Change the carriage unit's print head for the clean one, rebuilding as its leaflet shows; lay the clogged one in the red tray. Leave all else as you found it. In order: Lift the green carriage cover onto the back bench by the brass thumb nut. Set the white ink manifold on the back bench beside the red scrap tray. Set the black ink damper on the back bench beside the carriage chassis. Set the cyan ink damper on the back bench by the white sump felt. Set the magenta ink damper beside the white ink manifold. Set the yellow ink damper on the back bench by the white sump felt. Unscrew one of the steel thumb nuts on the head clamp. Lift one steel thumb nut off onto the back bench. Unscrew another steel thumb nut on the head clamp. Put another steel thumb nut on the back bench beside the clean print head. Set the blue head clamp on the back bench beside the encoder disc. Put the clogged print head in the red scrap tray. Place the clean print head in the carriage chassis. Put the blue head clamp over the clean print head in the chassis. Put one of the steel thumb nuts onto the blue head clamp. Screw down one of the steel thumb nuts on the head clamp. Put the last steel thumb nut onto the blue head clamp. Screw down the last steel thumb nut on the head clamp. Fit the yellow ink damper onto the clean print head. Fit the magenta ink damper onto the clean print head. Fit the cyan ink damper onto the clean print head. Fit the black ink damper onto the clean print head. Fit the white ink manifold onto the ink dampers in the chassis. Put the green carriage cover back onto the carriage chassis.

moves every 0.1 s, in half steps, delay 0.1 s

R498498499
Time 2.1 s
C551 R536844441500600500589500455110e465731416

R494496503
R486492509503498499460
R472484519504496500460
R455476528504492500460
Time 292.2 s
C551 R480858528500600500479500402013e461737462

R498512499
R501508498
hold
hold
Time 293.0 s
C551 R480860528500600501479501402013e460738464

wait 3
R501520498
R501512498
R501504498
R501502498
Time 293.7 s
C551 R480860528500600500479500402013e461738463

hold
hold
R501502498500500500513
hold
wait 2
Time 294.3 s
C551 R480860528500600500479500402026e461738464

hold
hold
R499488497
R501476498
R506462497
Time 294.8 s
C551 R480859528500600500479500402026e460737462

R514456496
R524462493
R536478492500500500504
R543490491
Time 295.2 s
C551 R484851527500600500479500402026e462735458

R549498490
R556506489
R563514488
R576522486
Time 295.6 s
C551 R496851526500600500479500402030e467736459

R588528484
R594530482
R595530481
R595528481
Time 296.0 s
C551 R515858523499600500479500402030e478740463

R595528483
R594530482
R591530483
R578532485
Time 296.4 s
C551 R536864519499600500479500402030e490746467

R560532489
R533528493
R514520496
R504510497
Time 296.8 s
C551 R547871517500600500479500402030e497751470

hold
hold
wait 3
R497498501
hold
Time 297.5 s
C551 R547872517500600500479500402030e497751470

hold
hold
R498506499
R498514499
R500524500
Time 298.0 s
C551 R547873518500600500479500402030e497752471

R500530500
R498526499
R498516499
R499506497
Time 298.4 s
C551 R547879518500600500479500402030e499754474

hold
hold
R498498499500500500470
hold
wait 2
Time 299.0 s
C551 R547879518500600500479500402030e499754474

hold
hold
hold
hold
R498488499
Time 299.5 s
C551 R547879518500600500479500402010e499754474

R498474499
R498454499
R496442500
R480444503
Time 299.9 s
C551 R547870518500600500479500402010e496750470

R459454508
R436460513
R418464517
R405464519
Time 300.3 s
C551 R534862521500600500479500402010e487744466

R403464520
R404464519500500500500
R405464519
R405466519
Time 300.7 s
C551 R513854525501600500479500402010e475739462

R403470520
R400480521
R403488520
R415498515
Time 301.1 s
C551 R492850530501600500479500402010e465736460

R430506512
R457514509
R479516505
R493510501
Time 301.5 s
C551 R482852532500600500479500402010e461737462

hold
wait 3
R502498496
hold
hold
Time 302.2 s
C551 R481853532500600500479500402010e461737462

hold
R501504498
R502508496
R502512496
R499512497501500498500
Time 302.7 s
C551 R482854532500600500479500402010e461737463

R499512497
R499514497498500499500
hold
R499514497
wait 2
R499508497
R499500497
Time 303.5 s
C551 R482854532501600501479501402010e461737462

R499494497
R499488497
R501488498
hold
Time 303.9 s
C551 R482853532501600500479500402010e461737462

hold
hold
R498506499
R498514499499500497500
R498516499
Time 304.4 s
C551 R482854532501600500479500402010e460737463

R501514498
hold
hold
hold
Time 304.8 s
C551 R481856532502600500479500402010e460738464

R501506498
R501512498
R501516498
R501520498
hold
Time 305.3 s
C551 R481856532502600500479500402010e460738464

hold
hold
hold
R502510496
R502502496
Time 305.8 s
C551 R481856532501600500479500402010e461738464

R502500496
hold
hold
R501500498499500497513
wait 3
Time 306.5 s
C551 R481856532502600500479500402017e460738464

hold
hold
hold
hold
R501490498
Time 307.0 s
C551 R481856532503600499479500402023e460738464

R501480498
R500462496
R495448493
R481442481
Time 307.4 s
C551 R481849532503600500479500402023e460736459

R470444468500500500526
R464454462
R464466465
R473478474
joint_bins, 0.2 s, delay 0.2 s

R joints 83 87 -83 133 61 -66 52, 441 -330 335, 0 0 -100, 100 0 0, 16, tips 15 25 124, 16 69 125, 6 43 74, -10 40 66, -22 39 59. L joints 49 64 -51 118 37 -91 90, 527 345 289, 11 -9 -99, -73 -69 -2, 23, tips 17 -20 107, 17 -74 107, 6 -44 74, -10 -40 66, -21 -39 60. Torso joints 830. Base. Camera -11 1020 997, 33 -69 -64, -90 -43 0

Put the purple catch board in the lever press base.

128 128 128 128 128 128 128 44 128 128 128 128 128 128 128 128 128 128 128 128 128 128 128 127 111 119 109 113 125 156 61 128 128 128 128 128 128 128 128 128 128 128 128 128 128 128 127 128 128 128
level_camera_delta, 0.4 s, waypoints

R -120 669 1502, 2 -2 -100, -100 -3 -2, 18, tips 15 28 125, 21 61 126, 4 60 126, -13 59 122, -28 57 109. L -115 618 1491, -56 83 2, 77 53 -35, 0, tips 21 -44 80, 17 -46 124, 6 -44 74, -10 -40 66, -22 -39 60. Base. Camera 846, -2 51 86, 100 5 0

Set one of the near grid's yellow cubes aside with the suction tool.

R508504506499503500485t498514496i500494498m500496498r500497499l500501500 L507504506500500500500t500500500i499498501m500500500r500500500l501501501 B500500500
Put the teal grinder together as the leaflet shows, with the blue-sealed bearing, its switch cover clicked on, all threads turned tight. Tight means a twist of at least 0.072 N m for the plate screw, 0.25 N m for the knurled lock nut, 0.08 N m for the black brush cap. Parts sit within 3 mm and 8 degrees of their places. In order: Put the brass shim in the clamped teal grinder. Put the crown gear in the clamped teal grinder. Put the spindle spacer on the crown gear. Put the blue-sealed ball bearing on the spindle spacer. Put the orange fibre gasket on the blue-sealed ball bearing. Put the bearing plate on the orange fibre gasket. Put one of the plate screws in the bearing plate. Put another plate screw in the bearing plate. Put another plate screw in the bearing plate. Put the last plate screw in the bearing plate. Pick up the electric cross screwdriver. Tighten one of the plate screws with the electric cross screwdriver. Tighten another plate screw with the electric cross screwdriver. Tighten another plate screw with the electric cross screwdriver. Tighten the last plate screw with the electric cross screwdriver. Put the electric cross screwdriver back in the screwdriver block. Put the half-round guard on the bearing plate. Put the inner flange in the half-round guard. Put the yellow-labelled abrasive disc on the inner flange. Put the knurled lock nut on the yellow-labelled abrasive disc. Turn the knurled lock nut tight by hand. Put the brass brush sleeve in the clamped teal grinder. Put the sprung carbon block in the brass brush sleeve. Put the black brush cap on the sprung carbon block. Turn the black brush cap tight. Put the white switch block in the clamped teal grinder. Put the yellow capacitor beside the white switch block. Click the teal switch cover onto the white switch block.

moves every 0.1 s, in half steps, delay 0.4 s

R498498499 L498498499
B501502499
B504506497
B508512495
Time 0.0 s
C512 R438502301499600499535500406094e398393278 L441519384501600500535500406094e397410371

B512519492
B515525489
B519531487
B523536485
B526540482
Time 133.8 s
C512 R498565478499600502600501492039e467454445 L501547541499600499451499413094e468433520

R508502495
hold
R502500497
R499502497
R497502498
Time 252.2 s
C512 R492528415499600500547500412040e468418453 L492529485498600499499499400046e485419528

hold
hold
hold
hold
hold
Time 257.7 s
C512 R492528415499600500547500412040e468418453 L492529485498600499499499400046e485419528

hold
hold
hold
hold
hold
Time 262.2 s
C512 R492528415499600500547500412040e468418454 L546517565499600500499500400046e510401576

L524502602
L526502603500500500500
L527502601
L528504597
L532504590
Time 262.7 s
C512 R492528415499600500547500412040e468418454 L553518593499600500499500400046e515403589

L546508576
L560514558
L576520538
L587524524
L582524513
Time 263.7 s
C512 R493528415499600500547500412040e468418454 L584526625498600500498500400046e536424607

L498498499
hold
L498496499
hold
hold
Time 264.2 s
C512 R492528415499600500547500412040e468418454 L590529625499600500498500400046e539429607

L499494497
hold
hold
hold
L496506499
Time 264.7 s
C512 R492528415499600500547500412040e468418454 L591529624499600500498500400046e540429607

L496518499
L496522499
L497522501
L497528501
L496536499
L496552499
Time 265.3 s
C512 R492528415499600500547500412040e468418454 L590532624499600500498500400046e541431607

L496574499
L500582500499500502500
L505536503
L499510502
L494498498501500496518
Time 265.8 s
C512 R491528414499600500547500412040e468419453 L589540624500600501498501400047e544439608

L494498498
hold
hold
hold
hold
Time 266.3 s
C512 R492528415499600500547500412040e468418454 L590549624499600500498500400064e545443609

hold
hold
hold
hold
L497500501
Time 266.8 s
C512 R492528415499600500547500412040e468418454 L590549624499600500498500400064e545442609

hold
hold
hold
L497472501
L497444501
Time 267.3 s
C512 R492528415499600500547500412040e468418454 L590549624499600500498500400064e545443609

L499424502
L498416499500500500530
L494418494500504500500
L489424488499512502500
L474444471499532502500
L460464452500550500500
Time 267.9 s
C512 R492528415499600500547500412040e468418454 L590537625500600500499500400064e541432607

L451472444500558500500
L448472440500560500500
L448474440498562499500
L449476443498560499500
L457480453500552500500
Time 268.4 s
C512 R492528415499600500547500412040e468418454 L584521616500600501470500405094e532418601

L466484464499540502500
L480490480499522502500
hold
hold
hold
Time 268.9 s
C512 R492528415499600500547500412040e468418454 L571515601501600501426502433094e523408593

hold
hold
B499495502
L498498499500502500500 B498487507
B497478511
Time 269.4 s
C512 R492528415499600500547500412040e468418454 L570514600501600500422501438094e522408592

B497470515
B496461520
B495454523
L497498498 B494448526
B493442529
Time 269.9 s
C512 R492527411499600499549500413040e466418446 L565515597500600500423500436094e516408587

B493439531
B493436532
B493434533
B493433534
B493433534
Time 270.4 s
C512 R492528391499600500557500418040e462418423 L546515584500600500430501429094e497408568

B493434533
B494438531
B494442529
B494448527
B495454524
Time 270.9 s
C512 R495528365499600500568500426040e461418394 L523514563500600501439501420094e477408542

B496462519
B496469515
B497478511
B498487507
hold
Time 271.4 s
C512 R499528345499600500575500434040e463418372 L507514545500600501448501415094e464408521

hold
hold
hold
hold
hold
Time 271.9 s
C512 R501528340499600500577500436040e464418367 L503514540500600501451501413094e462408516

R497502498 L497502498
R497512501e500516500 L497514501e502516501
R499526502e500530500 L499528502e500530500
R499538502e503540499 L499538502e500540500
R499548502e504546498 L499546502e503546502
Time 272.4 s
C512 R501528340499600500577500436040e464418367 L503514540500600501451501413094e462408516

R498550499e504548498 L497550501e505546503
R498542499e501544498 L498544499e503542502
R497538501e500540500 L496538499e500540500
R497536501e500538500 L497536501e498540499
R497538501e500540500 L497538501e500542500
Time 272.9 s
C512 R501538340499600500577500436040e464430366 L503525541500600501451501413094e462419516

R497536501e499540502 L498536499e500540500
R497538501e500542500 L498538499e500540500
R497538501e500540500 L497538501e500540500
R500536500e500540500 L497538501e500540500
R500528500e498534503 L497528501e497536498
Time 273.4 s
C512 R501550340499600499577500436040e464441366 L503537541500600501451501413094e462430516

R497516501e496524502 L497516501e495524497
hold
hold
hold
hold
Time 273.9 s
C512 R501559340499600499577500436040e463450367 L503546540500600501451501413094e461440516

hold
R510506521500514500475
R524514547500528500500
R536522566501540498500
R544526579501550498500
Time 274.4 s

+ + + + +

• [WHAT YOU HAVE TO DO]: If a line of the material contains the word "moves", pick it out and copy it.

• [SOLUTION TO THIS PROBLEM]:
moves every 0.1 s, in half steps, delay 0.1 s
moves every 0.1 s, in half steps, delay 0.4 s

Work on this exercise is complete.